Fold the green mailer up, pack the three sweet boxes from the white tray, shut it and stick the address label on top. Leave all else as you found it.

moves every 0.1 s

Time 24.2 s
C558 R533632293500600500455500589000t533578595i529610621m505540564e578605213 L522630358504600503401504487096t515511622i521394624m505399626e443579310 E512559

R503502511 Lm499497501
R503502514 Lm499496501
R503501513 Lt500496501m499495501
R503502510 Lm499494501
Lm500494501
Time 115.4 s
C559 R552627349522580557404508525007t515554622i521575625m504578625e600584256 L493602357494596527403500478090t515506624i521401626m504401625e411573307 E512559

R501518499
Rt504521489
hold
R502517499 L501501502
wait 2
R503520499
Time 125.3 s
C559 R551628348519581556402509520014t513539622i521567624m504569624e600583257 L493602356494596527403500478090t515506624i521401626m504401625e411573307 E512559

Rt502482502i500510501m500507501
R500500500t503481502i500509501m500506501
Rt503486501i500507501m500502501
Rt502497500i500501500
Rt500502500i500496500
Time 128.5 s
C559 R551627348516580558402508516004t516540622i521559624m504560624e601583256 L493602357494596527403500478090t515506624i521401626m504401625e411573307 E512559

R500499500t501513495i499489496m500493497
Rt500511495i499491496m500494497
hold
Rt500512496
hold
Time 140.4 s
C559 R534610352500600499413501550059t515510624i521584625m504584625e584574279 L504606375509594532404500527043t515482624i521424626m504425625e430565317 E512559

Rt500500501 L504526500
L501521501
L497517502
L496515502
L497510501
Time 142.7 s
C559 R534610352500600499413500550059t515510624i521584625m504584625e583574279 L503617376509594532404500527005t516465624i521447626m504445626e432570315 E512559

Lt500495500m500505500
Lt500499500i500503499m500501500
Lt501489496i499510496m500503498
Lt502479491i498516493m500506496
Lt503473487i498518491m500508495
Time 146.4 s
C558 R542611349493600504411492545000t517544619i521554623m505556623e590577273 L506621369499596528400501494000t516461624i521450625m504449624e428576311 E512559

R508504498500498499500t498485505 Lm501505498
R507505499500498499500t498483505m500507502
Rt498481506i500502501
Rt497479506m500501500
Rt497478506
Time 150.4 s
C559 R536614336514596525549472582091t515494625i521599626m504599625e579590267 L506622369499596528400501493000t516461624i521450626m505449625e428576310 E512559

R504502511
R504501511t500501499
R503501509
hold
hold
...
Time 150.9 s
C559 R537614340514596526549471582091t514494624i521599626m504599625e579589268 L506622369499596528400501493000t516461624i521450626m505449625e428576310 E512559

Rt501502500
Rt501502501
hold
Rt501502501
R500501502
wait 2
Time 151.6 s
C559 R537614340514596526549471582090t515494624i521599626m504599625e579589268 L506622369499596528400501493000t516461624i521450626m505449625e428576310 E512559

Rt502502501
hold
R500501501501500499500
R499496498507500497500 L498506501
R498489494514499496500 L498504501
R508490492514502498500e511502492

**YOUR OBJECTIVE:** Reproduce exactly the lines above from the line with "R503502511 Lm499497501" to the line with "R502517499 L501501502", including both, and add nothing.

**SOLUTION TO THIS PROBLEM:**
R503502511 Lm499497501
R503502514 Lm499496501
R503501513 Lt500496501m499495501
R503502510 Lm499494501
Lm500494501
Time 115.4 s
C559 R552627349522580557404508525007t515554622i521575625m504578625e600584256 L493602357494596527403500478090t515506624i521401626m504401625e411573307 E512559

R501518499
Rt504521489
hold
R502517499 L501501502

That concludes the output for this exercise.